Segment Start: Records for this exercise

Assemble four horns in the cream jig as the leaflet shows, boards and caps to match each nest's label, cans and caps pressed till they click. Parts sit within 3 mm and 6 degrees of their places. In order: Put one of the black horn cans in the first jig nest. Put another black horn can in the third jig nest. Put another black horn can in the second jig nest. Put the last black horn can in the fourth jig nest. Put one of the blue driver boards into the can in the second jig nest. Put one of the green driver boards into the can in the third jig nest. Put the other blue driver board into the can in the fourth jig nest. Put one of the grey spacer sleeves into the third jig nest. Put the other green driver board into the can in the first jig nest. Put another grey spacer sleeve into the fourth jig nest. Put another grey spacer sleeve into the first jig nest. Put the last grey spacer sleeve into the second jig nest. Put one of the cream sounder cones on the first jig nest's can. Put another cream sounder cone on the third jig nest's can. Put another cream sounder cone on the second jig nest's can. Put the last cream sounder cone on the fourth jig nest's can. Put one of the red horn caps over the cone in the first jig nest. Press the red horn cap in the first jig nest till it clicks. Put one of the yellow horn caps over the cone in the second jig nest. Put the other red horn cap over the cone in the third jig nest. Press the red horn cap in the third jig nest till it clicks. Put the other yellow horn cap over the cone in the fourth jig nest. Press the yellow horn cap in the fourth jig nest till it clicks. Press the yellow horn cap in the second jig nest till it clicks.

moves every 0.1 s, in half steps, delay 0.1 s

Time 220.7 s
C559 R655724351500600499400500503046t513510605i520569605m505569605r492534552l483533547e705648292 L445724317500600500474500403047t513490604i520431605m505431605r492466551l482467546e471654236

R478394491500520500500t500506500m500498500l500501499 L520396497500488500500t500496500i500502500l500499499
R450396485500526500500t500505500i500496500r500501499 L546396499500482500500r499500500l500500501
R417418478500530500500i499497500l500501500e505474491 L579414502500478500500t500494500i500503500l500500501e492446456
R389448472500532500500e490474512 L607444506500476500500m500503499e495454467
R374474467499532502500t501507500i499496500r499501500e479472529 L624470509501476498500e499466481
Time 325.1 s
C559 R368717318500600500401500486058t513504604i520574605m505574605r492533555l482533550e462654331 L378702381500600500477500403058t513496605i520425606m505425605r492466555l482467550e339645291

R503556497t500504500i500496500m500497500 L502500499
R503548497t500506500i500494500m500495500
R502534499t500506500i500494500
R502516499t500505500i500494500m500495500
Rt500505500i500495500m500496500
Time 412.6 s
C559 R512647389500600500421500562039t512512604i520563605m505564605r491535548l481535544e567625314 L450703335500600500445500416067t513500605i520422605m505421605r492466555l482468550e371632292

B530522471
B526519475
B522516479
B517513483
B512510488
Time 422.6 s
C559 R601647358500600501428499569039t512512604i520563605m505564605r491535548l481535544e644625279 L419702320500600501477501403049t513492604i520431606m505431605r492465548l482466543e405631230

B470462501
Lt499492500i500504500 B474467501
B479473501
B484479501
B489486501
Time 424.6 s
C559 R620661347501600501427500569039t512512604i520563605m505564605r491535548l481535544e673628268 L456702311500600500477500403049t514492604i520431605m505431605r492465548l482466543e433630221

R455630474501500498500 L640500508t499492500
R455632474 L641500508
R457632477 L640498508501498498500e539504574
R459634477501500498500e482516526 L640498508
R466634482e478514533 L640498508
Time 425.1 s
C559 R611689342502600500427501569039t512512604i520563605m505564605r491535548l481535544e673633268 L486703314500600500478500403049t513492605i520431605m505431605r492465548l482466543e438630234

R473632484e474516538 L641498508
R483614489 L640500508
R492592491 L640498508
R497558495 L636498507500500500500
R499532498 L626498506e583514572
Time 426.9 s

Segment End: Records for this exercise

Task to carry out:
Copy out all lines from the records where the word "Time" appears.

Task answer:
Time 220.7 s
Time 325.1 s
Time 412.6 s
Time 422.6 s
Time 424.6 s
Time 425.1 s
Time 426.9 s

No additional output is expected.